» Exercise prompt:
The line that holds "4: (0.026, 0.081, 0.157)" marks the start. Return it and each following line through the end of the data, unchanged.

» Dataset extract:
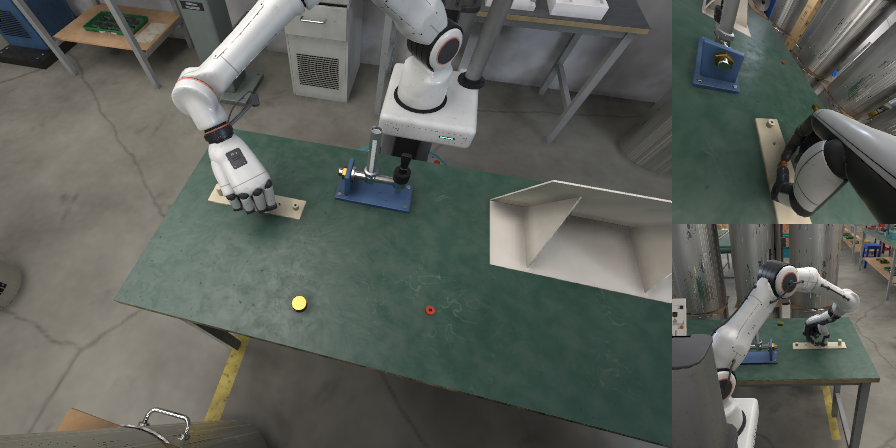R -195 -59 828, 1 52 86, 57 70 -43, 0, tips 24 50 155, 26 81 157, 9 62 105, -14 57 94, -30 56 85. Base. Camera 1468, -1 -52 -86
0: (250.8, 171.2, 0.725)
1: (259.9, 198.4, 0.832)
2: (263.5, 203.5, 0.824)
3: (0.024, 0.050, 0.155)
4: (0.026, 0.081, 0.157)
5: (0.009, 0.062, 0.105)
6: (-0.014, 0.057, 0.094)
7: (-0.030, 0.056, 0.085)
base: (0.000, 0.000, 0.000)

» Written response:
4: (0.026, 0.081, 0.157)
5: (0.009, 0.062, 0.105)
6: (-0.014, 0.057, 0.094)
7: (-0.030, 0.056, 0.085)
base: (0.000, 0.000, 0.000)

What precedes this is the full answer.